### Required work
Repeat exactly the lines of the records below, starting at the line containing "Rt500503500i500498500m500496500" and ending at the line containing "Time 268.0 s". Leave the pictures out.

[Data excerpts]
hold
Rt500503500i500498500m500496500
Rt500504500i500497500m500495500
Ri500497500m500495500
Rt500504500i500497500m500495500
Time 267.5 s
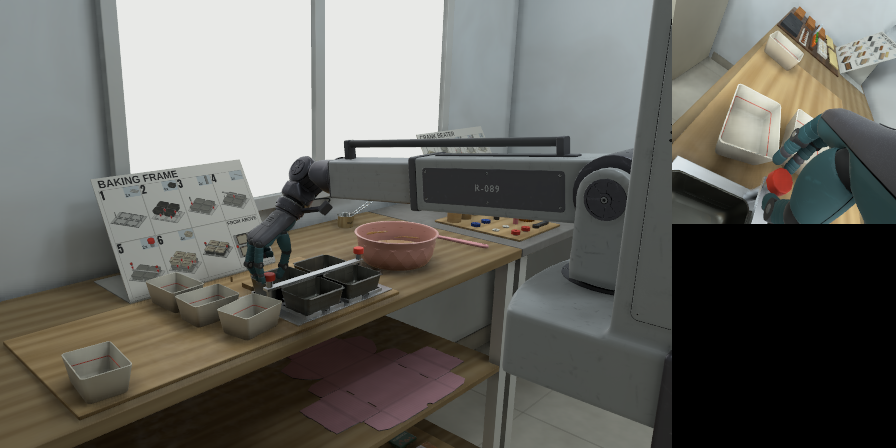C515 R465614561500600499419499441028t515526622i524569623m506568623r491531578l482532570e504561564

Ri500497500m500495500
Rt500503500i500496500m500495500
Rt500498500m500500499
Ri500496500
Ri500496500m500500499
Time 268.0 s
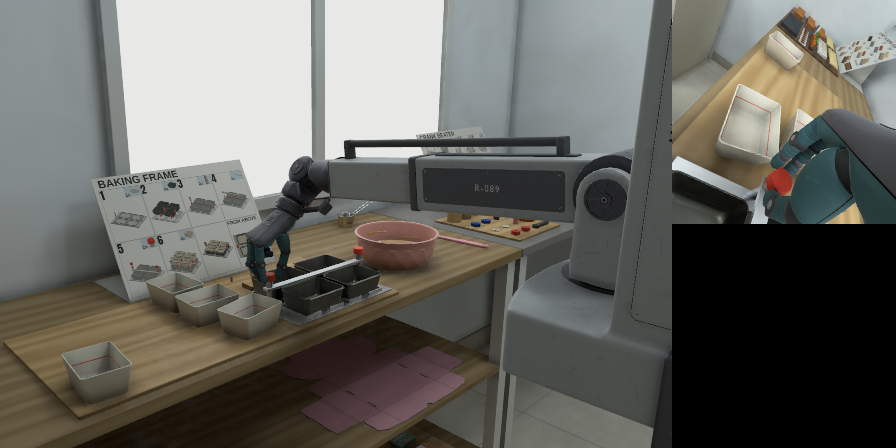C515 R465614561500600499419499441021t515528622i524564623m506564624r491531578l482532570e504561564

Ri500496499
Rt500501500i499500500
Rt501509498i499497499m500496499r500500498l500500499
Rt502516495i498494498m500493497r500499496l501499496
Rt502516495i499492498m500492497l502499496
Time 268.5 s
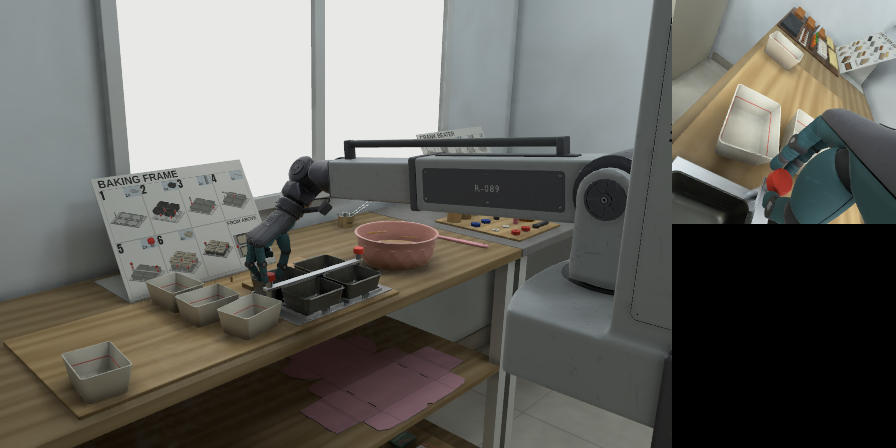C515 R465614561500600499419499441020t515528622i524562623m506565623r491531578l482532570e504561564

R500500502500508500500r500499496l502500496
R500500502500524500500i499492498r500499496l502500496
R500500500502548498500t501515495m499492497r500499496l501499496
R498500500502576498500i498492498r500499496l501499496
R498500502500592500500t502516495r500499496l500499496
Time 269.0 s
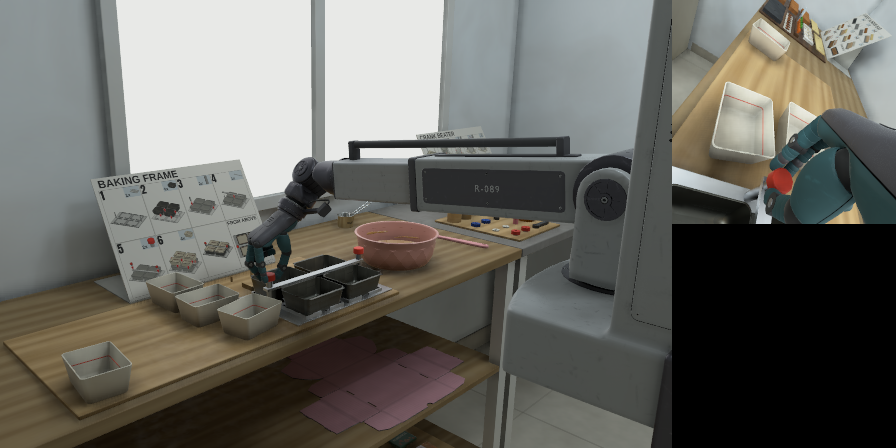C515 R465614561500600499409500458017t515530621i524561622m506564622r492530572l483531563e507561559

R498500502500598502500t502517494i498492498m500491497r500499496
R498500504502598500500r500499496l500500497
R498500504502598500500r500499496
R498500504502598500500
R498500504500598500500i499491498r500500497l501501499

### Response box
Rt500503500i500498500m500496500
Rt500504500i500497500m500495500
Ri500497500m500495500
Rt500504500i500497500m500495500
Time 267.5 s
C515 R465614561500600499419499441028t515526622i524569623m506568623r491531578l482532570e504561564

Ri500497500m500495500
Rt500503500i500496500m500495500
Rt500498500m500500499
Ri500496500
Ri500496500m500500499
Time 268.0 s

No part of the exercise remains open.